Мэрилин возвращалась из Чикаго в Шайенн, когда в одном из баров-закусочных увидела документальные кадры с места авиакатастрофы со вставками старой рекламы, в которой снималась Сьюзен. Не досмотрев до конца, Мерилин купила билет до Коламбуса, а прибыв на место, взяла напрокат машину. Через три часа она уже была на месте катастрофы.

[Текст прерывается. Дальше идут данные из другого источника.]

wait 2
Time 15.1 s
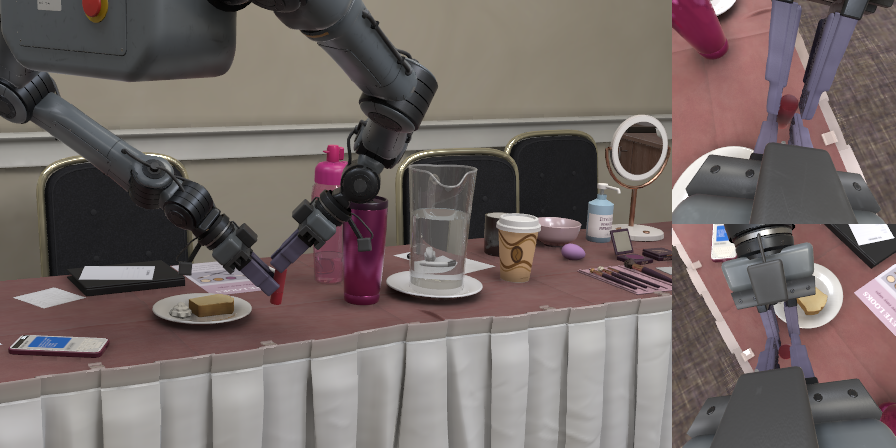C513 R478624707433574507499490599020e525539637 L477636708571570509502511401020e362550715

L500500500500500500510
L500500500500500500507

Едва оказавшись там и увидев все своими глазами, Мэрилин узнала, что для авиакатастроф нет правил. Они занимают огромные пространства в самых необычных местах. Местные команды спасателей были просто ошеломлены объемом работ, и спасателям было плохо от того, что они видели. Большую часть территории уже огородили желтой пластиковой лентой, чтобы не подпускать зевак. И Мэрилин поняла, что самый простой способ проникнуть за ленту – это сделать вид, что ты уже там была. Для этого она вымазала лицо, блузку и пиджак жирным черноземом Огайо и проворно перешагнула через ленту. Она прошла туда, где хаотично кричали мегафоны, прошла мимо синих виниловых полотнищ, которые трепетали над штабелям тел и внутри грузовиков для перевозки мяса, в которых сейчас замораживали части тел, чтобы потом подвергнуть их анализу на ДНК.
Фотографов была уйма, и фото Мэрилин, с растерянным лицом и в запачканной грязью одежде, появилось на обложках сразу нескольких самых крупных национальных изданий («Материнская утрата».) Мэрилин купила по полсотни экземпляров каждого.
В представлении Мэрилин Сьюзен либо осталась цела и невредима, либо сгорела без следа. Любой промежуточный вариант был невыносим, поскольку Сьюзен была красавицей, творением рук самой Мэрилин. Погоня Мэрилин за красотой позволила ей вылезти из дыры, из убогой лачуги, где жила их семья, в которой было семеро детей и двое из них уже успели спиться к тому времени, когда Мэрилин начала помнить себя. Члены ее семьи имели красивую внешность, но на самом деле это были люди, не боящиеся Бога, безнравственные, бескультурные и в большинстве своем безграмотные. У них не было никаких моральных принципов, но было много оружия. Мэрилин сбежала из своего свинарника, когда ей было шестнадцать. Она была беременна от одного из своих братьев, и после четырнадцатичасового пешего перехода до Макминвилля у нее случился выкидыш в туалете молочного кафе. Заплатив один из трех долларов, которые она стащила из футляра отцовского ружья, она взяла банановое мороженое и зачарованно уставилась на красную пластмассовую ложечку в нем, которую давали бесплатно. На два оставшихся доллара она купила тональный крем, чтобы хоть как-то загримировать свое заплаканное с синяками лицо. Из города она выбиралась на попутке, ее подобрал Дюран, торговавший дренажными трубами. Почти сразу же Дюран попросил ее выйти за него замуж, и Мэрилин согласилась, потому что ничего иного ей не оставалось. Кроме того, Дюран был человеком обходительным, он не будил ее среди ночи и не наваливался тяжелым, потным телом. И в самом деле, за исключением первых нескольких раз, когда и была зачата Сьюзен, Дюран не особенно ее беспокоил, и это было хорошо. Любовь Дюрана больше походила на поклонение, и он настоял на том, чтобы Мэрилин максимально пользовалась тем, чем обладает. Но в то же время, будучи прагматиком, Дюран убедил ее получить еще и другую профессию, не связанную с красотой. С этой целью он записал Мэрилин на дневные курсы косметологии и на вечерние курсы машинописи и делопроизводства, чтобы она получила двойное образование. Мэрилин впитывала все эти знания, как ватный шарик.